Print | Email | Share

Protesting immigration policies

Jamaican native Howard Facey is married to U.S. citizen Georgiana and is the father of four American-born children. Like too many Facey visited the Federal Plaza building in Manhattan several times this year. He was hoping to pick up his work authorization. Instead, on his last visit a few days ago he was picked up and deported to Jamaica.

His wife, Georgiana went to Jamaica to give him clothes and to leave their youngest child Christopher. Holding back her tears Georgiana said, "I'll miss my baby. But we have no choice. Without Howard we can't afford a babysitter. I have to work so (that) we don't end up homeless. The morning Howard called to tell me he was being put on the plane, I had to go to work at Duane Reade. I don't have time to break down."

The Faceys are one of several families undergoing the problem of watching loved ones being deported. Juan Jimenez came to the United States when he was 13, works for UPS and planned to join the U.S. armed services next year. He visited Federal Plaza several times to complete his paperwork, get fingerprinted, and pass the test required for U.S. citizenship. He received a letter to report again on September 3, two days after his 19th birthday. He thought he was getting his naturalization certificate, but got shackled instead.

The next day at sunrise, he called home from Kennedy Airport to say, "they're deporting me to the Dominican Republic."

The Department of Homeland Security claims that the rapid-fire deportations are legal because both men had old deportation orders. They charge that Juan was ordered deported when he was fourteen, and Howard in 1995. Yet neither saw an immigration judge or received notice of the deportation order. Apparently no agent informed them of the old orders during any of their prior trips to Federal Plaza.

These cases are part of the reason for the Immigrant Workers Freedom rally. At a press conference earlier this month at the Flatbush-Caton Vendor Mart in Brooklyn attended by Roger Toussaint of the Transport Workers Union, Bertha Lewis, ACORN executive director, CouncilmembersYvette Clarke and Kendall Stewart, Clarke said that American immigration policy has generally recognized the natural desire of immigrants to reunite with their families here in their new homeland. "But the implementation of this humane response is bogged down in bureaucracy. Long delays, unnecessary restrictions and opaque procedures impose undue hardship on countless immigrant families, especially within the Caribbean-American community. Immigrant workers living and paying taxes in New York City deserve the right to legalize their status, to have a clear road to citizenship, to reunify their families, to have a voice on the job with regard to legal status, and to enjoy full protection of their civil rights and civil liberties . . . rights denied by their undocumented status and outdated laws. The road to citizenship needs a new map," said Clarke.

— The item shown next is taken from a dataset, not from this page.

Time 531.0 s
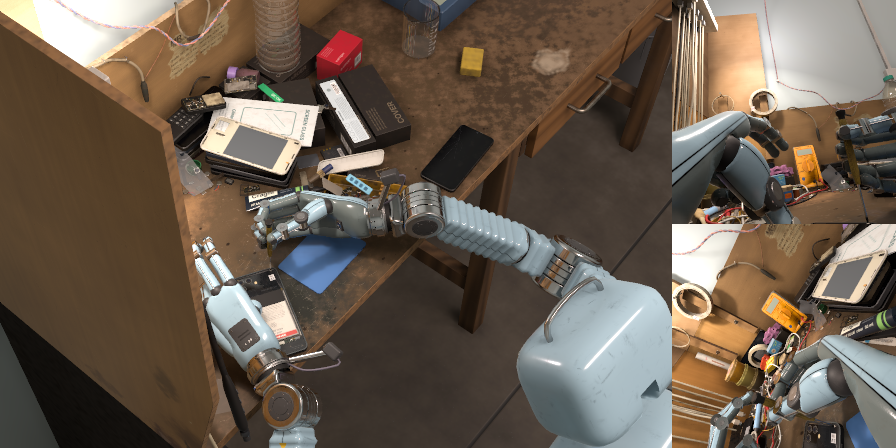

The goal of the Immigrant Workers Freedom Ride is to help draw that map. Current legislation cannot cope with the fact that America has the largest number of immigrants in its population (approximately 31 million) in its history. The number of families around the world who now have a loved one living and working in America has never been greater. With the new implementation of the U.S. Patriot Act, lawful permanent residents who happen to have committed some minor criminal offense in their distant past could be stripped of their right to an immigration hearing and court review.

Some 107 communities in 24 states representing 11.3 million people have now passed resolutions opposing the federal U.S. Patriot Act. Alaska is expected to join Hawaii in opposing the Patriot Act, as did the city of Baltimore and New York [ed. It has not passed in New York].

"I am calling on Caribbean Americans across this city, as well as all citizens of goodwill—many whose forefathers made the same journey that is made today by immigrants from across the Diaspora—to make their voices heard and to join this noble cause," said Clarke.